We are seeking an experienced CMC leader to oversee GMP development and manufacturing activities for biologics executed at external CDMOs. This individual will serve as the program CMC lead, directing end-to-end process and manufacturing strategy, execution, and compliance across all development phases. The ideal candidate must possess strong technical expertise in downstream protein purification, complemented by demonstrated program management and vendor oversight experience.
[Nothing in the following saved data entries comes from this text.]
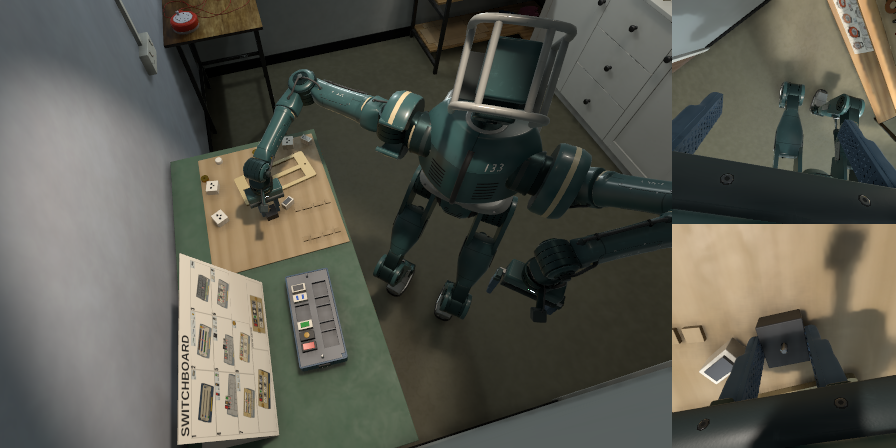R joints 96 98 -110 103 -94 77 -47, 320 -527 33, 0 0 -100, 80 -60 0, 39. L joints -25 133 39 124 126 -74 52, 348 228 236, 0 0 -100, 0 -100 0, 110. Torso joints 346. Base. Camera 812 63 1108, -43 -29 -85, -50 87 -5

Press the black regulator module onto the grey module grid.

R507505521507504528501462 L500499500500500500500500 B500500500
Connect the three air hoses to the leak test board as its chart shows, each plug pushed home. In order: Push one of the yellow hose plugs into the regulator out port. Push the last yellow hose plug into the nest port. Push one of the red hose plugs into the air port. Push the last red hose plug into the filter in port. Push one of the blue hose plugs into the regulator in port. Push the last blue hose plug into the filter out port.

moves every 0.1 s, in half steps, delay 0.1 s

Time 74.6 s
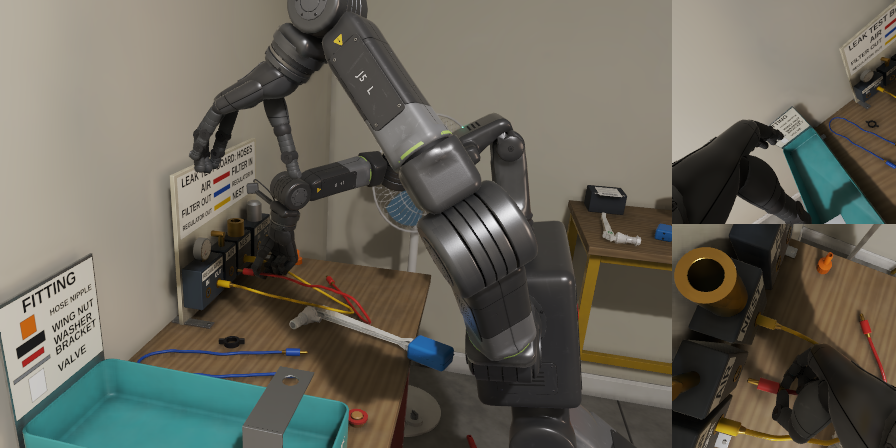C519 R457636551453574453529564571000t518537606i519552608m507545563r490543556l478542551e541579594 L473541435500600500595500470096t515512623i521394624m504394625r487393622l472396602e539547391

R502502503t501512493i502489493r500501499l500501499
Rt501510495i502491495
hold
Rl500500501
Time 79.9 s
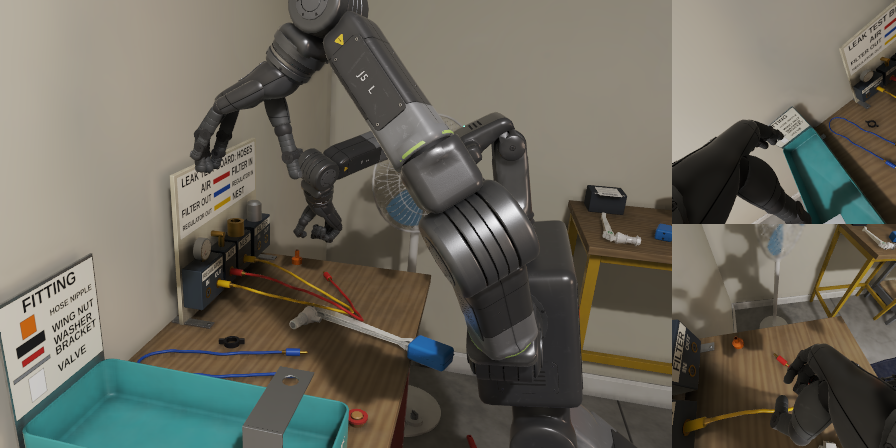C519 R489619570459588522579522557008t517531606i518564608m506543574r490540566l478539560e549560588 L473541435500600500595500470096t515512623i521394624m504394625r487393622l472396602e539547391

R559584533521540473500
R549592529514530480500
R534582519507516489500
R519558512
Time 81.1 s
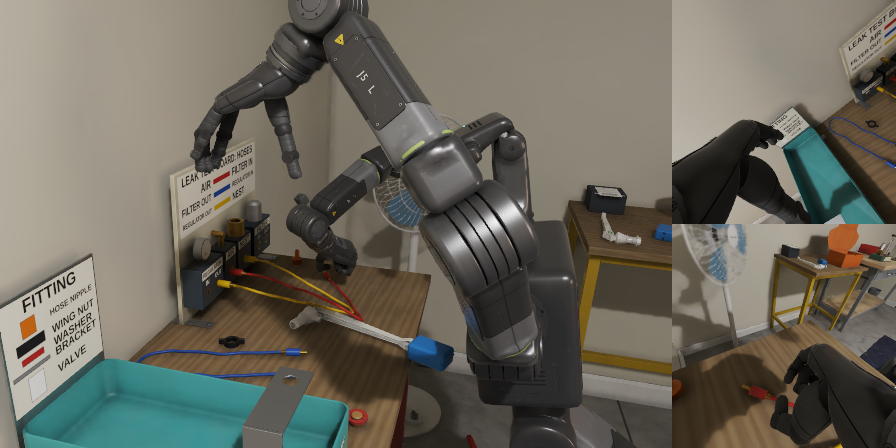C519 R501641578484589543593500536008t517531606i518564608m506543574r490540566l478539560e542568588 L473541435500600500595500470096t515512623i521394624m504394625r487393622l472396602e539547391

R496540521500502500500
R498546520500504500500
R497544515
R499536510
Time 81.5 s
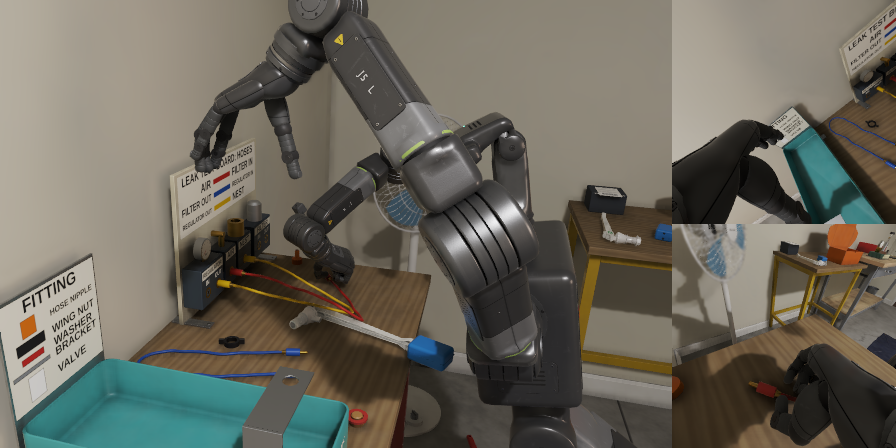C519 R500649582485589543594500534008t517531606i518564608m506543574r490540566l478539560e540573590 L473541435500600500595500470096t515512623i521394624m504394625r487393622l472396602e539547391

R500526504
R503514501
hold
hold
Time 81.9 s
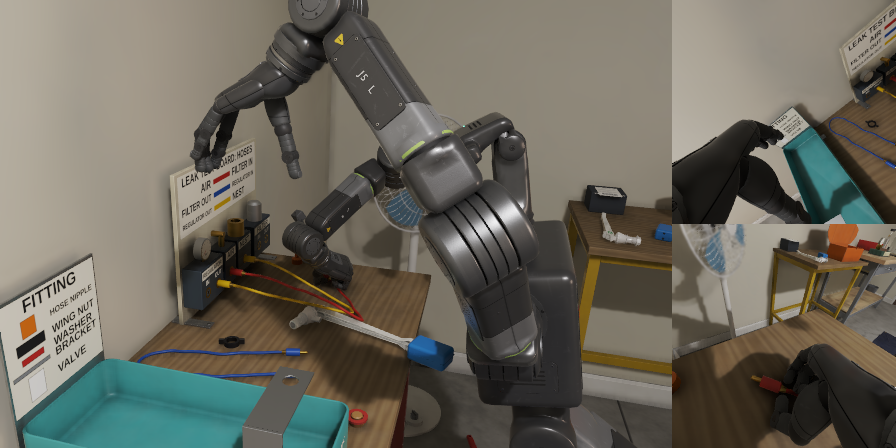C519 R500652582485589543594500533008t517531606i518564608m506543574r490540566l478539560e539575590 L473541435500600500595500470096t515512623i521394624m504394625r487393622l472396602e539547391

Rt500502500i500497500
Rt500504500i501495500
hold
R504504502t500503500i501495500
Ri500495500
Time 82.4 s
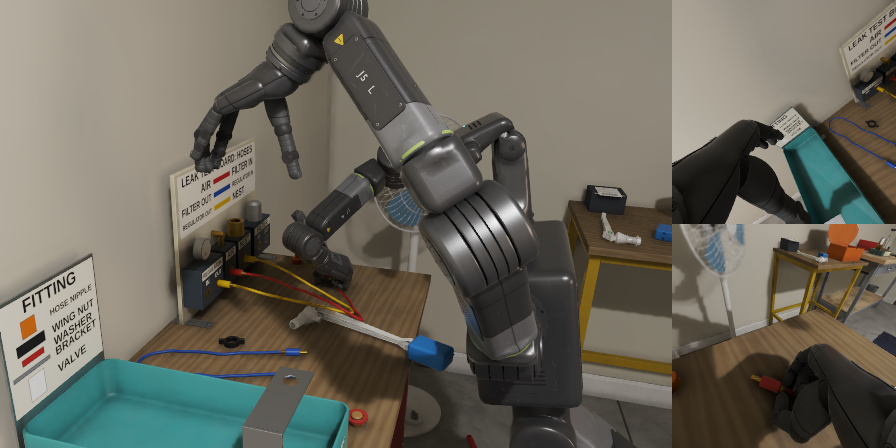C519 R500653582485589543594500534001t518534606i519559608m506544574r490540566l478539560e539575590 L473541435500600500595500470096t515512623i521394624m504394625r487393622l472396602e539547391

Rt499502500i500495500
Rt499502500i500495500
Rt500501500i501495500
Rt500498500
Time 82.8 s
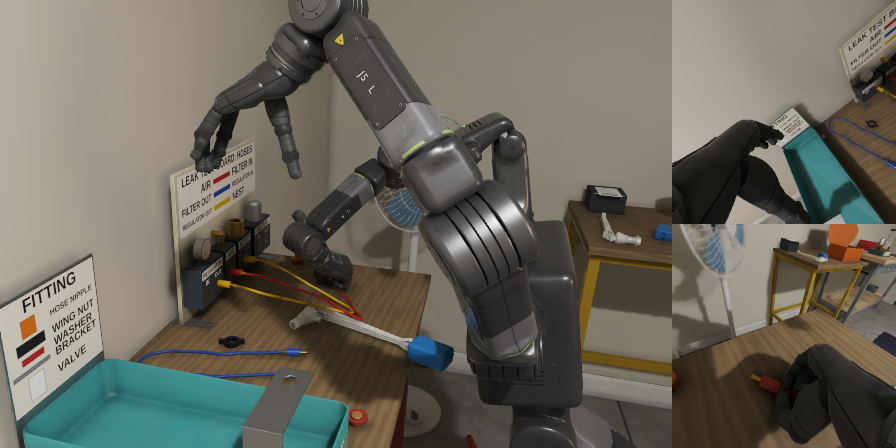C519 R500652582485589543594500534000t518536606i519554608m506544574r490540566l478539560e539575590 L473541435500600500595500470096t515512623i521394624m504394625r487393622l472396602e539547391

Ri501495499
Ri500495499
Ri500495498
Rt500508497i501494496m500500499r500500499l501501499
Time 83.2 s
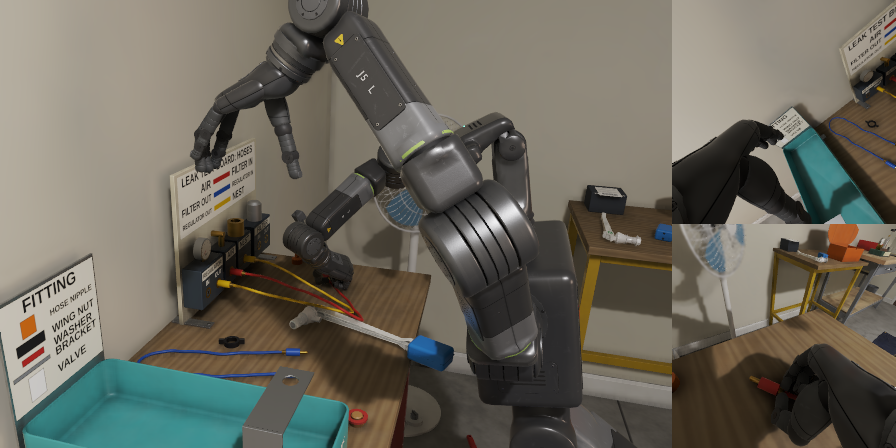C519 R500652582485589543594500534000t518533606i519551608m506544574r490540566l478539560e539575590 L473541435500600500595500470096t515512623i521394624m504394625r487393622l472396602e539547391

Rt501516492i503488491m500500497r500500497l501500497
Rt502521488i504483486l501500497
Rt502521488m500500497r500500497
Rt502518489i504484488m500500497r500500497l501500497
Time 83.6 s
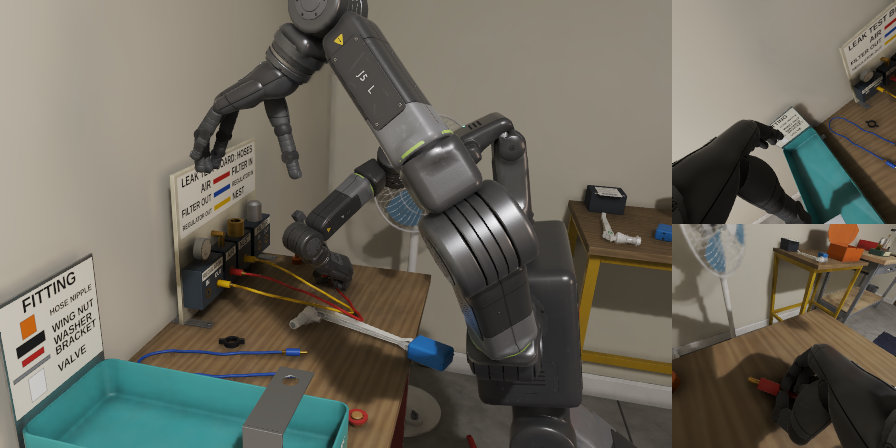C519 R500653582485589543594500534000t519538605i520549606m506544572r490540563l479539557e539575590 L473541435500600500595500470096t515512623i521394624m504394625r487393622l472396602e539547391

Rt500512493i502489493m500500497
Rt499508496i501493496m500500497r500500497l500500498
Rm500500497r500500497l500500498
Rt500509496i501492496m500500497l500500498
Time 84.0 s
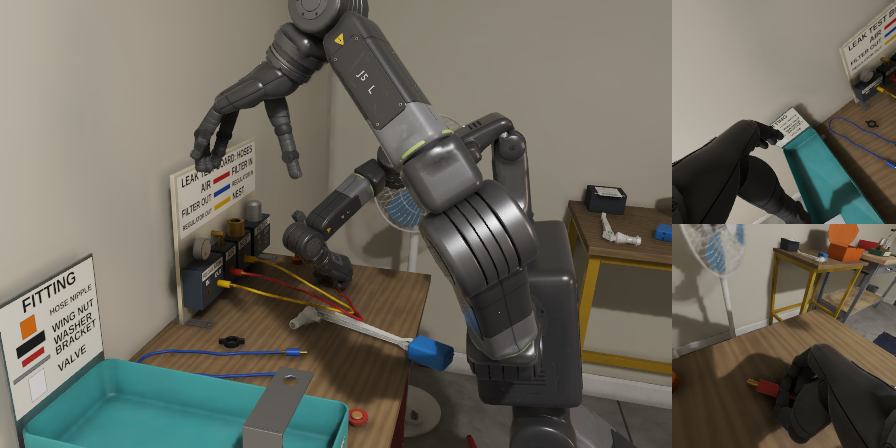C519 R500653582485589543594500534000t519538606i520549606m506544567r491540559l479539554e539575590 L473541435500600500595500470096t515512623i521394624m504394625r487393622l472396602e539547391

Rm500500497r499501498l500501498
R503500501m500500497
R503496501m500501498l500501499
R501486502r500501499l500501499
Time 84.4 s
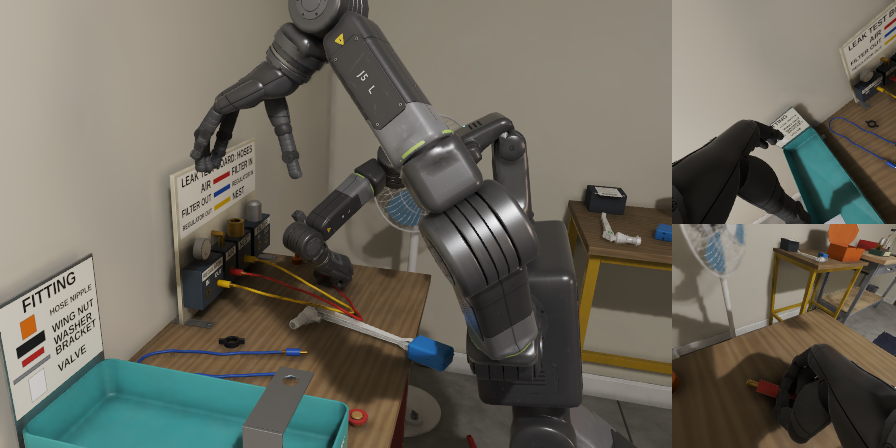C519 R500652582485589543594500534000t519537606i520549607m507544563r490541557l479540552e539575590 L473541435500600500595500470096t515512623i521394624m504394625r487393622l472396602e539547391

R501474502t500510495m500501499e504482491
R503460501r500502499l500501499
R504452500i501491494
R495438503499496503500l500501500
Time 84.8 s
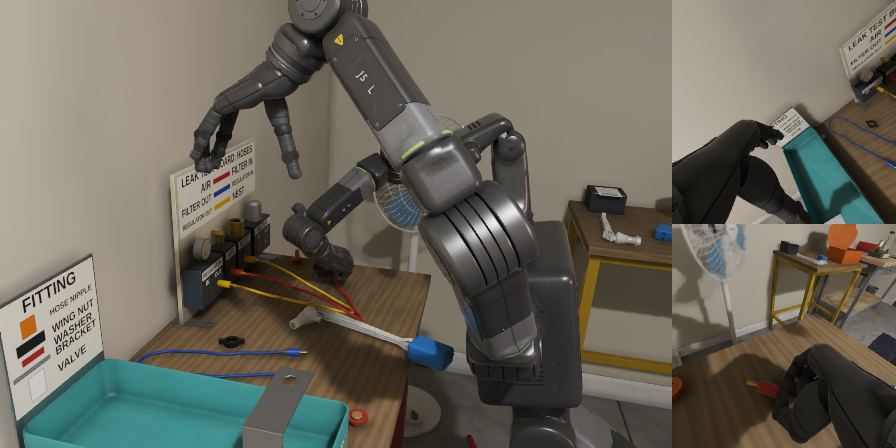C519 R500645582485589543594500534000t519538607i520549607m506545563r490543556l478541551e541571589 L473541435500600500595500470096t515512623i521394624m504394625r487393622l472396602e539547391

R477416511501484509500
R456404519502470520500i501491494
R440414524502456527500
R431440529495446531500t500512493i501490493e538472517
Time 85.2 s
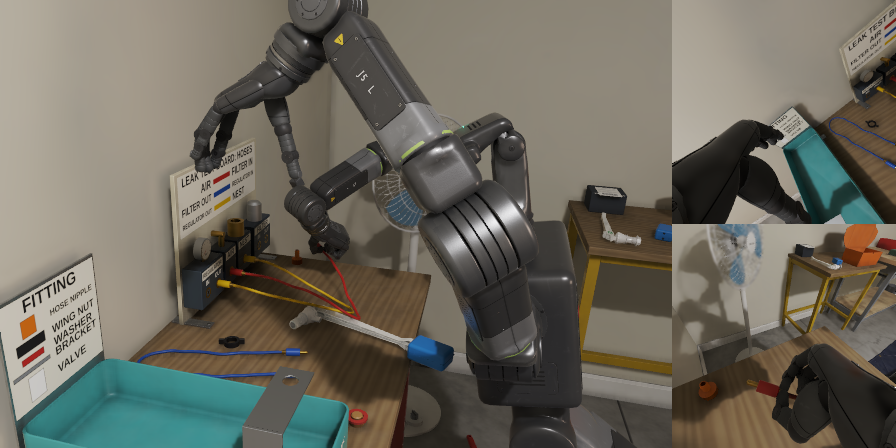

This role emphasizes downstream purification, including chromatography development, filtration strategies, viral clearance, and UF/DF process robustness across all phases.

Responsibilities

• Provide deep technical leadership in downstream purification operations, including chromatography (capture, intermediate, and polishing), filtration, and UF/DF.
• Lead downstream process characterization, scale-up strategy, resin lifetime studies, and impurity clearance evaluations.
• Troubleshoot purification performance issues such as aggregation, low yield, impurity breakthrough, or filtration bottlenecks.
• Provide overall CMC leadership for assigned biologics programs, including bsAb and ADC molecules, from development through clinical and commercial manufacturing.
• Oversee CDMO activities and serve as the primary technical and strategic interface between internal teams and external partners.
• Deliver expert guidance on purification process design, optimization, and troubleshooting to ensure robust, scalable processes.
• Monitor process development, MSAT, and manufacturing timelines to ensure timely, high-quality execution aligned with program goals and budgets.
• Manage CDMO performance and proactively address technical or operational issues.
• Coordinate with Quality, Regulatory, and Clinical functions to align CMC activities with development and regulatory strategies.
• Prepare and review CMC sections of regulatory submissions (IND/IMPD/BLA).
• Promote continuous improvement and ensure adherence to GMP, data integrity, and compliance requirements.
• Support budgeting, vendor selection, and contract oversight for external manufacturing activities.
• Provide technical leadership within a lean, collaborative team environment.

Qualifications

• Minimum 10 years of industry experience in biologics process development and GMP manufacturing, including substantial CDMO oversight.
• Strong expertise in purification/downstream process development; experience in upstream, formulation, or fill-finish is desirable.
• Extensive experience in late-stage and commercial manufacturing, including PC, PPQ, and PAI readiness.
• Demonstrated ability to lead CMC strategy and operations in a small or virtual biotech setting.
• Comprehensive knowledge of GMP, ICH guidelines, and regulatory expectations for biologics.
• Strong communication, organizational, and problem-solving abilities.

Education

• Ph.D. or M.S. in Biochemistry, Chemical Engineering, Biotechnology, or related field.